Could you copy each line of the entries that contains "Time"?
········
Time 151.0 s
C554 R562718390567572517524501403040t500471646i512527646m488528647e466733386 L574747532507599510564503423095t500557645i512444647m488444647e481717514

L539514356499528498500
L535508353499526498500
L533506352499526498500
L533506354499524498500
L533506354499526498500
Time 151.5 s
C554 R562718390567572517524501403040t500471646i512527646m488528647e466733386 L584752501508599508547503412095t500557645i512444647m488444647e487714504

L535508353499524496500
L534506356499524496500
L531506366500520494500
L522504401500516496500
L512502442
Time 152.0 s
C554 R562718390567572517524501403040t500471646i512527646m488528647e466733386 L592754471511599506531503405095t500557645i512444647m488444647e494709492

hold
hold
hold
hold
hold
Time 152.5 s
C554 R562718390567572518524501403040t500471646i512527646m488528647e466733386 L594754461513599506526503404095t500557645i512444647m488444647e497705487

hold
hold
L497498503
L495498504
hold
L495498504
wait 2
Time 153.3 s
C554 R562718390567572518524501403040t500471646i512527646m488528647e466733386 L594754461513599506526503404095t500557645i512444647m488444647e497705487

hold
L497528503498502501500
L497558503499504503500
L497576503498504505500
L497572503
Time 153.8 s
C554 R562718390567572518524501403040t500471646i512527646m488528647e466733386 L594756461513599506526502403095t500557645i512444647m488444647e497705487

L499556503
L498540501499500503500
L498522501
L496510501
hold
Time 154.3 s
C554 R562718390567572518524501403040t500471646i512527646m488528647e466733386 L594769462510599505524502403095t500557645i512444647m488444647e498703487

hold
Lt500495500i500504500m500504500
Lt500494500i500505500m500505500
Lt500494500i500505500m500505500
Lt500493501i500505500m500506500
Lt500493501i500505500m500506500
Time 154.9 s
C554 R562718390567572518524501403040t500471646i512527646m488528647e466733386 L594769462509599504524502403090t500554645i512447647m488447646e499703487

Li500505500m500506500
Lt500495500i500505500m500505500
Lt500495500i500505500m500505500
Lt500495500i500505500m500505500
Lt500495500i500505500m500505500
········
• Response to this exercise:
Time 151.0 s
Time 151.5 s
Time 152.0 s
Time 152.5 s
Time 153.3 s
Time 153.8 s
Time 154.3 s
Time 154.9 s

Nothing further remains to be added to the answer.